When a trial court reviews a motion to dismiss a complaint for failure to state a claim, "all the facts and all the reasonable inferences and implications therefrom are to be considered most strongly in favor of the plaintiff since the remedy sought by the defendant is a drastic one." City of Jersey City v. Hague, 18 N.J. 584, 587-88 (1955). "The test for determining the adequacy of a [complaint] is whether a cause of action is suggested by the facts." Velantzas v. Colgate-Palmolive Co., 109 N.J. 189, 192 (1988). Consequently, trial courts must approach motions to dismiss under Rule 4:6-2(e) "with great caution." Printing Mart-Morristown v. Sharp Elecs. Corp., 116 N.J. 739, 771 (1989). "[S]uch motions, almost always brought at the very earliest stage of the litigation, should be granted in only the rarest of instances. If a complaint must be dismissed . . . the dismissal should be without prejudice to a plaintiff's filing of an amended complaint." Id. at 772.

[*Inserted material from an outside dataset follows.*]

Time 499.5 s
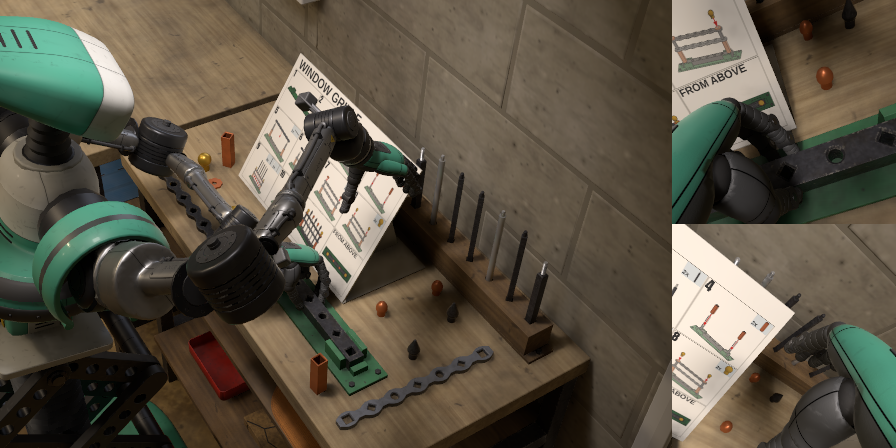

Preliminarily, plaintiff contends the trial court erred in dismissing his initial complaint and his first amended complaint with prejudice, arguing that the "rulings are inconsistent with [Printing Mart-Morristown, supra, 116 N.J. at 746] which allows a party to amend his or her pleading to better articulate the causes of action contained therein." We agree. "[A] complaint should not be dismissed pursuant to Rule 4:6-2(e) so long as a cause of action is suggested by the facts. The appropriate remedy is to permit an amendment of the complaint." Lederman v. Prudential Life Ins. Co. of Am., 385 N.J. Super. 324, 349 (App. Div.) (citation omitted), certif. denied, 188 N.J. 353 (2006); see also Pressler, Current N.J. Court Rules, comment 2.1 on R. 4:9-1 (2008) ("[A]n amendment of a complaint should be allowed as of course if the litigation has just commenced and the complaint would otherwise be subject to dismissal for failure to state a claim.") (citing Muniz v. United Hosps. Med. Ctr. Presbyterian Hosp., 153 N.J. Super. 79 (App. Div. 1977)).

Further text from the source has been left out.